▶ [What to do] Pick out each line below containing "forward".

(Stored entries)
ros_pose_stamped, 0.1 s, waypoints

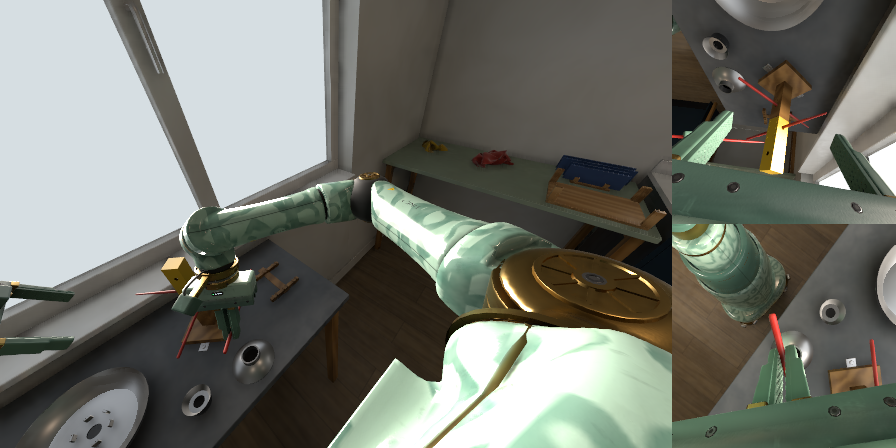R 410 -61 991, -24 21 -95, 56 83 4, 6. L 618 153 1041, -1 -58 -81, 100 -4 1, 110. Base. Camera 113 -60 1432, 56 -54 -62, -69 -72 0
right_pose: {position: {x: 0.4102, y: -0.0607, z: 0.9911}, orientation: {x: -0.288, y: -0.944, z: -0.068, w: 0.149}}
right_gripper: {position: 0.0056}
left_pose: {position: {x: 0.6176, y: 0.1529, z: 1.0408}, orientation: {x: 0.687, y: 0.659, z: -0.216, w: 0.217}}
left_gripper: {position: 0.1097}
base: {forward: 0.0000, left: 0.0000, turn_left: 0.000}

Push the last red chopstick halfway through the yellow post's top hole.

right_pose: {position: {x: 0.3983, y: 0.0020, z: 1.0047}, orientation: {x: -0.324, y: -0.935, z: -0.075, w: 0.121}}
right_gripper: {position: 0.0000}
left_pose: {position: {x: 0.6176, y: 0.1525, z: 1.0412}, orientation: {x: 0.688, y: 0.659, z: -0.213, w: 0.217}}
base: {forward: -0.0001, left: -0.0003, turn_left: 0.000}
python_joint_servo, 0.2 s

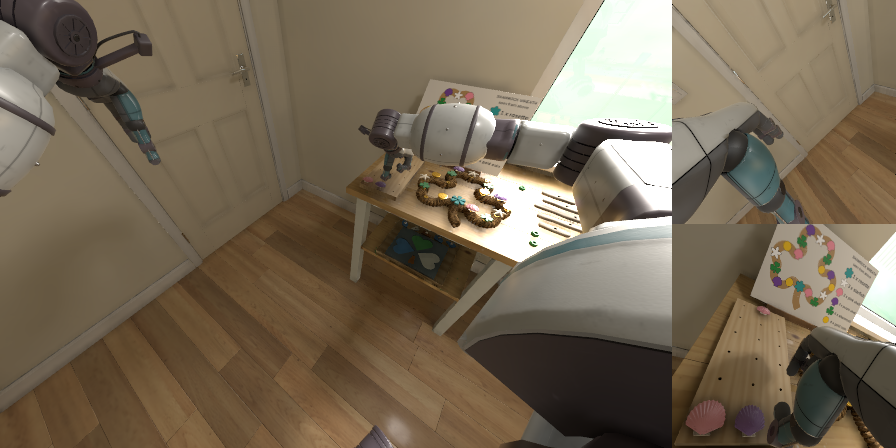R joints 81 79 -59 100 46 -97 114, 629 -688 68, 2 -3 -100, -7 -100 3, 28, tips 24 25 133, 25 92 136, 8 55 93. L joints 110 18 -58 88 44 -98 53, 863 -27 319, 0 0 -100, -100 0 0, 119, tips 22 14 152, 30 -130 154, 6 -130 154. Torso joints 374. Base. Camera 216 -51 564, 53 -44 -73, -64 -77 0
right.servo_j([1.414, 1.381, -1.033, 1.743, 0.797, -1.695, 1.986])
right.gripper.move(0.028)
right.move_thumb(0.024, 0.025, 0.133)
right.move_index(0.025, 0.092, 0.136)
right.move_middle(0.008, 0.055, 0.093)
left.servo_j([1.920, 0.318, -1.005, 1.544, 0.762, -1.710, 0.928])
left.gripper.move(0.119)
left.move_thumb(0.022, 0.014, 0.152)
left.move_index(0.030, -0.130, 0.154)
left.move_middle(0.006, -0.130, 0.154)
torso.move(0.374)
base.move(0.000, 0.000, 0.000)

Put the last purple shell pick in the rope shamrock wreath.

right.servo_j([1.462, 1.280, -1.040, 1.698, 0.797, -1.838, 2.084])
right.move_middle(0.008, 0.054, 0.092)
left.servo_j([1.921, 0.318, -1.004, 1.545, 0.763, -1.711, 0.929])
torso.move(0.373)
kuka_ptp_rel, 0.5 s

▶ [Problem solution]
base: {forward: 0.0000, left: 0.0000, turn_left: 0.000}
base: {forward: -0.0001, left: -0.0003, turn_left: 0.000}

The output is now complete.